Это его предназначение? Сначала со скрипкой в оркестре до войны, с ружьем во время и после с пустыми руками… На дороге подобрал немецкий аккордеон. Ему знакомый сапожник починил, залатал, кнопочки приладил. Играет вот. Хрипит, правда, маленько, но слушатель простой, не ропщет.
После танцев он еще на аллейках поиграет, а завтра у цыган. С вокзала сгонять стали, а там неплохо было, в теньке, и поднесут провожающие-встречающие, и угостят.
Крутиться надо, чтоб с голоду не умереть под забором. Во все времена, «Блажен, кто посетил сей мир…» — кричит спьяну. Постовой цыкает: ишь, блажен, ты мне религиозную пропаганду не разводи тут, пшел вон.
Надо героическим удобрением лечь для неведомых поколений или что? А как же уникальность? Талант? Однозначность судьбы? Насмешка? Вот ногу потерял на войне, но не руку же, на аккордеоне могу, 45 рублей в месяц, только бы из комнаты не выгнали. Непрописанный, медаль пропил.
«…в его минуты роковые…» А у него все роковые.
— Утюжок молодой, ему дам, неча ему по кустам дрочить. А тебе нет, вонючка ты, облезлая обезьяна.
Базарная шалава Эльза подрезала любимому Утюжку ногти на руке, попыхивая папироской. Ногтей было всего пять, потому что у него левая рука отсутствовала ниже локтя, а ноги были оторваны вообще, и он сидел на самодельной тележке с подшипниками с лета сорок четвертого года. У него было маленькая дощечка — отталкиваться, как веслом. Такие дощечки назывались в народе утюжки. На утюжках идет — в те времена это было понятно сразу.

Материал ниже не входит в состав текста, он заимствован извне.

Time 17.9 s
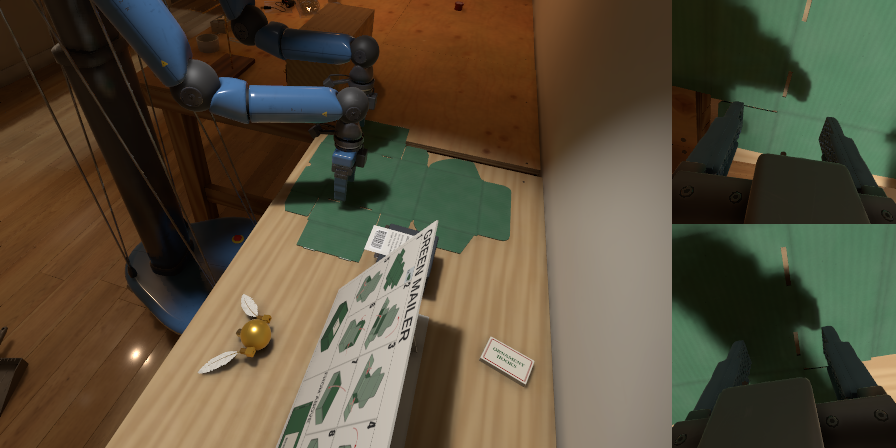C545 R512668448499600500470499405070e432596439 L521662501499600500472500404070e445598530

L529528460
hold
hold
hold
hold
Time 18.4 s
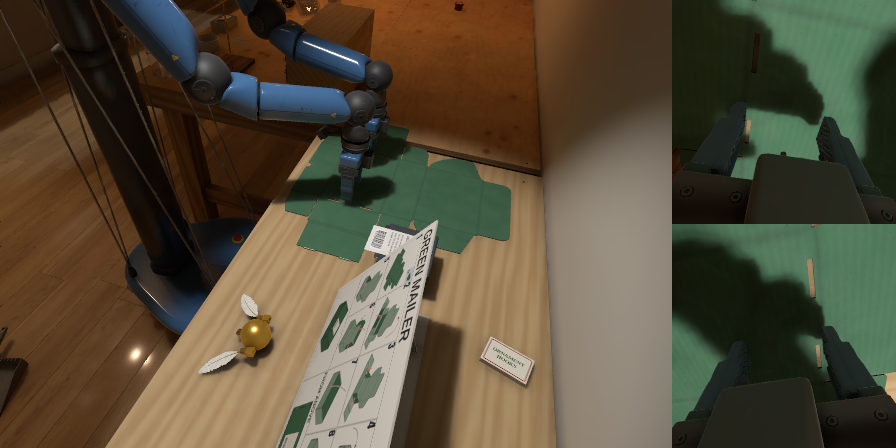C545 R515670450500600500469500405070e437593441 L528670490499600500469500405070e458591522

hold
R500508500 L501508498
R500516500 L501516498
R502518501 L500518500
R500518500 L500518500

Утюжок был молодой, синеглазый. Одно время старался не пить, по утрам умывался под колонкой и подрезал бороду клином.
На базаре он считался мудрец. Истины разговаривал, как уважительно говорили о нем другие инвалиды и побирушки, обитатели базара. Он не был похож на них, крикливых, бесстыдных, выставляющих свои гноилища на снисхождение. Он не просил, но редко кто проходил мимо, не дав ему медяков или не покормив его. Он и ел достойно, откусывал маленькими кусочками.

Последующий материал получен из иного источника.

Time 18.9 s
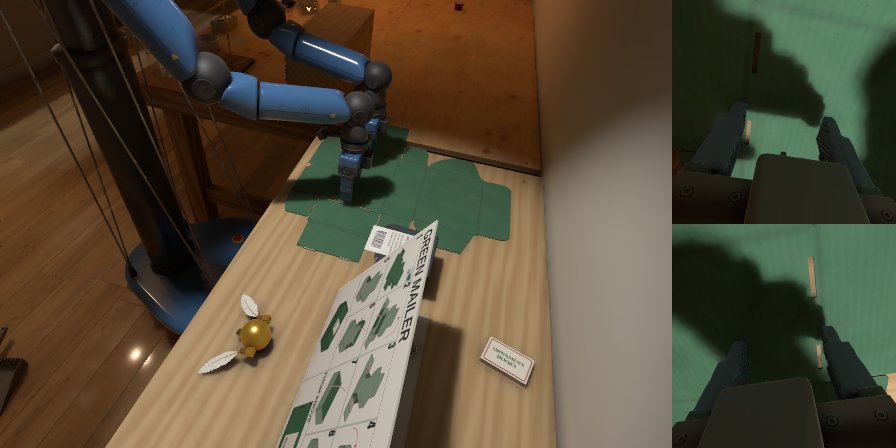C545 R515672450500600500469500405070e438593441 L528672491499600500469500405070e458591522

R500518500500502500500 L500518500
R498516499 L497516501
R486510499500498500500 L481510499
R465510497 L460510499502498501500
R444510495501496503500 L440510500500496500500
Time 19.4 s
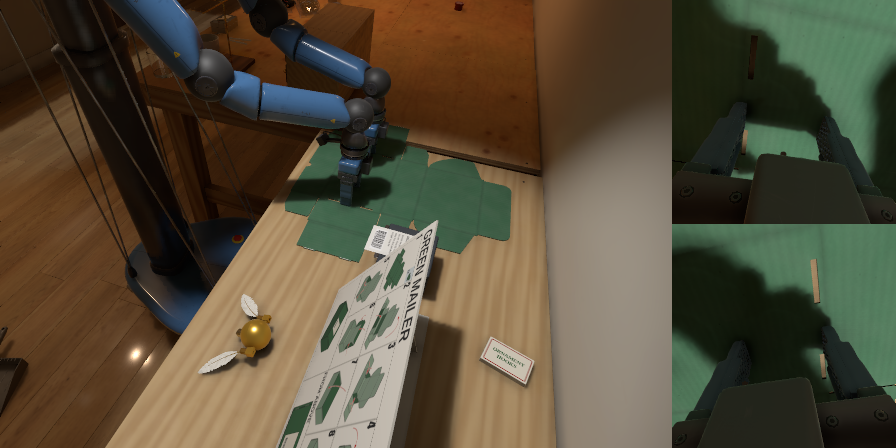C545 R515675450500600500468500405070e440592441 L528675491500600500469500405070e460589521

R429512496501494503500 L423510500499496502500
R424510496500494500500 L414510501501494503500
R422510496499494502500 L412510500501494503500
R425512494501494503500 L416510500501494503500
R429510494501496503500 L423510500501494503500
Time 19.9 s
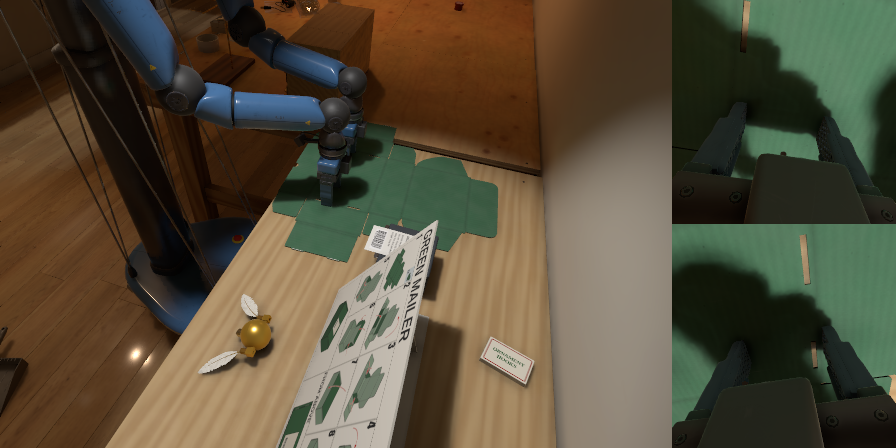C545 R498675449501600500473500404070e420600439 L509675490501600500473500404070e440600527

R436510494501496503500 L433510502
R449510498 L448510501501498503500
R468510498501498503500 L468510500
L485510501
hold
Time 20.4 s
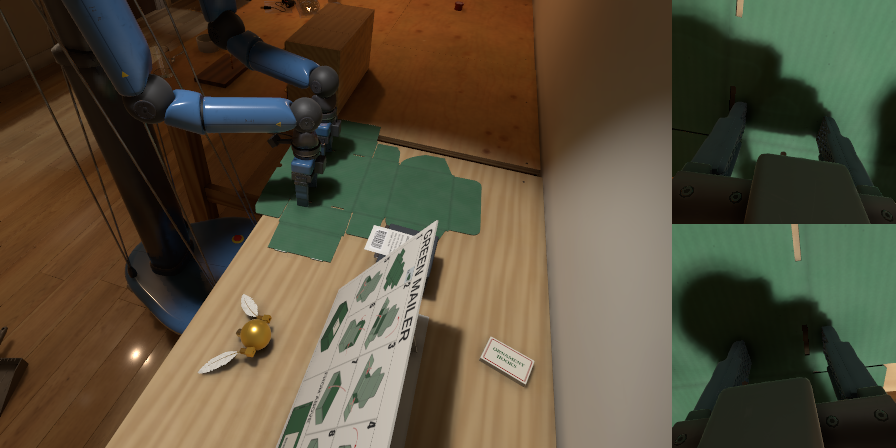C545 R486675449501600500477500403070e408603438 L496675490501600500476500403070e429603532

По вечерам, когда базарный шум стихал, он облокачивался на фонарный столб и читал обрывки газет и две замусоленные книжки, которые держал в котомке за плечами. С котомкой он обращался ловко, закидывал за плечи одним движением.
Но со временем Утюжок тоже втянулся пить. Спьяну начинал плакать, кричать «убейте меня», хватать за ноги торговцев, пытаясь выхватить узкий нож, который узбеки обычно носили за голенищем сапога. Один раз успел, вытащил ножик, порезался неуклюже. Его помыли, перевязали. Русская бабка стала увещевать его: грех, Бог жизнь дал, Бог и возьмет. Он рассмеялся и укатил в тень.